We are very grateful for the reviewer’s suggestions to improve the rigor and soundness of our experiments by providing additional perspectives of performance. We encourage the reviewer to first examine our general response to all reviewers, where we summarize major rebuttal updates. Here we focus on each comment in more detail:

Novelty: We discuss the novelty of our proposed intra-path attention in the general response and its aptness for multi-agent path planning. We encourage the reviewer to view updated architectural figure (Figure 3) as well as additional ablation (Appendix A.6).

Soundness: Regarding the reviewer’s comments about sources of increase in runtime:

  1. Model overhead: the neural network overhead is indeed larger than Linear. However, what’s important is the relative overhead; that is, the model overhead is insignificant when it is small compared to the repair heuristic. In Table 1, we observe this phenomenon in many cases for the Multi-Subset network, especially in large settings like den520d (256x257). In real-world deployment settings, the repair heuristic used could incorporate continuous robot dynamics and thus take even longer than the repair heuristics used in our discrete setting; this would further reduce the relative model overhead.
  2. Both MAPF-ML-LNS and our work requires multiple calls to the destroy heuristic. However, the destroy heuristic takes 3-4 orders of magnitude less time than the repair heuristic, and thus is insignificant in the overall runtime.
  3. PBS is indeed slower than PP, but offers significantly stronger improvements per call, especially as we show in parameter sweeps in Appendix A.2. The slower runtime of PBS is actually synergistic with our neural network approach (see Bullet 1).

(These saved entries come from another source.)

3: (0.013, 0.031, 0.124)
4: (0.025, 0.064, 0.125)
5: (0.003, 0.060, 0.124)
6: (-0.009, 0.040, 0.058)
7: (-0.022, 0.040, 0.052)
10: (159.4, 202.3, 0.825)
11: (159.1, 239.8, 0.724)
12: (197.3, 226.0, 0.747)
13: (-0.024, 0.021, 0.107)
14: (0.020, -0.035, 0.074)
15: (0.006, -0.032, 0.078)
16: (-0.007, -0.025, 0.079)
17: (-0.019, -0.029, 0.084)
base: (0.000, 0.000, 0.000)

Regarding the reviewer’s concerns about generalization, our generalization experiments are grounded in multi-robot warehousing applications, where it would be uncommon (and expensive!) to have large deviations in floor maps (especially size) or warehouse operating conditions (e.g. 5x fewer robots). Under such circumstances, we presume it would be common practice to train separate models rather than rely on generalization. On the other hand, obstacle locations, number of agents, and subset construction could change on a minute-by-minute or week-by-week basis, and thus we felt that this warranted an investigation into generalization. The results of our generalization analysis is summarized in Table 2 and are favorable: we found that models trained on both the random and empty floor maps could generalize better than Linear to different number of agents and/or different subset construction heuristics/sizes in the empty floor map.

评论

Questions

We study PBS as a repair heuristics because it is one of the state-of-the-practice solvers which is more scalable than CBS and offers much better solution qualities than PP. We are unclear on why MAPF-LNS and MAPF-ML-LNS do not study PBS, even though it is used in other papers by the same authors [2]. Thus, as MAPF-LNS only sweeps for PP from k=2k = 2 to k=16k = 16 and differs in compute resources from us, we must sweep hyperparameters ourselves with both PBS and PP. Indeed, our hyperparameter search finds that larger neighborhood sizes (e.g. k=25k = 25) tend to be the best for PBS.

[2] Li, Jiaoyang, et al. "Lifelong multi-agent path finding in large-scale warehouses." Proceedings of the AAAI Conference on Artificial Intelligence. Vol. 35. No. 13. 2021.

In general, it also could make sense to use deep learning as the destroy heuristic for LNS and this could be explored by future work in the MAPF domain. [3, 4, 5] use deep learning as the destroy heuristics. On the other hand, [MAPF-ML-LNS, 6] are similar to ours and perform subset selection. In general, we find that deep learning works in (mixed) integer (linear) programming like [3, 4] tend to learn the destroy heuristic.

[3] Y. Wu et al., "Learning Large Neighborhood Search Policy for Integer Programming", NeurIPS 2021

[4] Huang, Taoan, et al. "Searching large neighborhoods for integer linear programs with contrastive learning." International Conference on Machine Learning. PMLR, 2023.

[5] Zong, Zefang, et al. "Rbg: Hierarchically solving large-scale routing problems in logistic systems via reinforcement learning." Proceedings of the 28th ACM SIGKDD Conference on Knowledge Discovery and Data Mining. 2022.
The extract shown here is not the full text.